Slate Gallery
136 Wythe Avenue, 718-387-3921
Williamburg
January 9 - March 1, 2009
Reception: Friday, January 9, 6 - 10 PM
Web Site
Slate Gallery presents The Nighty-Nite Show featuring three major works by New York and Chicago artist, Bernard Williams in his first New York solo exhibition. The title alludes to the current dark state of global affairs where wars, economic insecurity and environmental changes have led to “a pervasive sense of fear that reaches far into the psyche”. Nighty-Nite is a state of being lost, and our inability to find our way in the darkness leaves us seeking a savior or angel. The artist believes that many of our struggles stem from fear of unknown people-groups, often darker skinned, and misunderstood religious beliefs. The conflicts that have risen are leading many people into a dark disposition, or what Williams calls, “a dark sleep.”
The first work, titled Night Flight is a seven-foot paint and glitter on wood wall sculpture that was inspired by the Presidential seal. The artist loosely refers to the winged creature in the center as some kind of heroic figure, perhaps a Bat symbol, like Batgirl or Batman, or a black angel. This night spirit addresses the cosmic world theater and symbolizes one who will lead us out of the darkness. Symbols representing these events and concerns are tattooed around its glistening black circular body and across its large extended glittering wings.

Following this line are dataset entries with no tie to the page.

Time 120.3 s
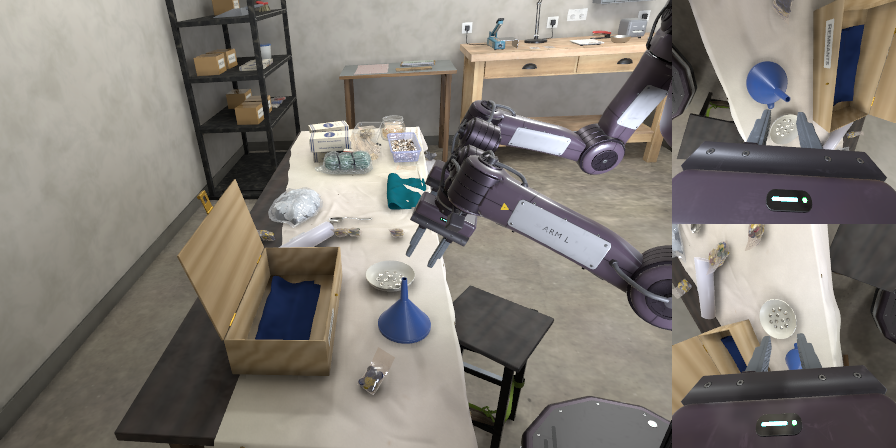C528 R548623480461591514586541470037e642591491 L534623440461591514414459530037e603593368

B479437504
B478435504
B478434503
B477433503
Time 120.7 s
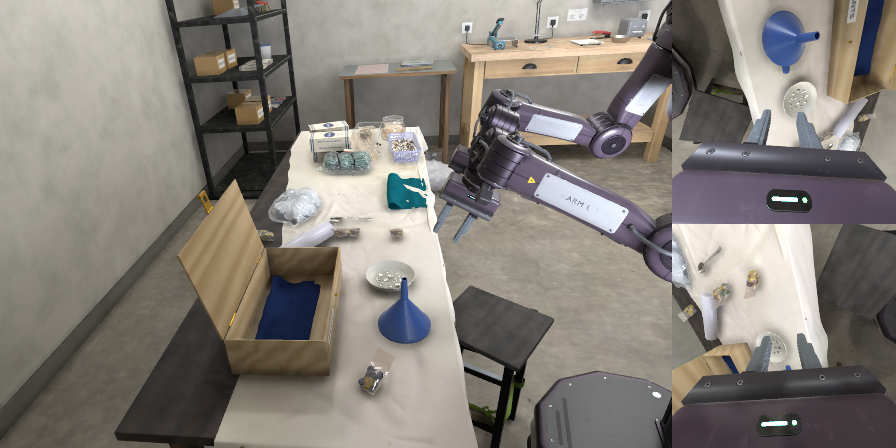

The complexities of global as well as national history and culture are stretched across the wall of the gallery in the second work featured in The Nighty-Nite Show. Titled Buffalo Chart, it comprises an enormous mural-scale collection of hundreds of symbols that Williams cut out of painted black plywood. Silhouetted representations of weapons, tools, instruments, people working and fighting, animals and words make up this information grid, an ongoing work that has engaged the artist for several years. Recently, a variation of Buffalo Chart was exhibited in REMIX: New Modernities in a Post Indian World, at the Smithsonian National Museum of the American Indian in New York.
In the third display of the show, Williams has arranged an eclectic collection of small sculptures, objects, and photographs on makeshift shelves. This group of sculpture in various formats was developed from Buffalo Chart and Night Flight. Most objects are wood-based, but some have metal parts, like the gold steel wings on the box-head sculpture. Some objects lay flat or are stacked between fabric pages. The artist refers to them as history books or bedtime stories and speaks of the stacked display as something possibly found in a collector’s bedroom or in a dark recess of an artist’s studio.
Bernard Williams was born in Chicago in 1964. In addition to working as a sculptor, the artist is also a painter and a muralist. He has received many awards and residencies including Cooper Union, NY, 2006; the Kohler Art Center, WI, 2005; Illinois Arts Council, 2006 and 2004; Fine Arts Work Center, Provincetown MA, 2003-04; Artadia Foundation, NY, 2001; and Skowhegan School of Painting and Sculpture, ME, 1987. His work is included in the collections of The Snite Museum of Art, Notre Dame University, IN and the Eiteljorg Museum Indianapolis, IN. The artist currently works in Chicago and New York. day!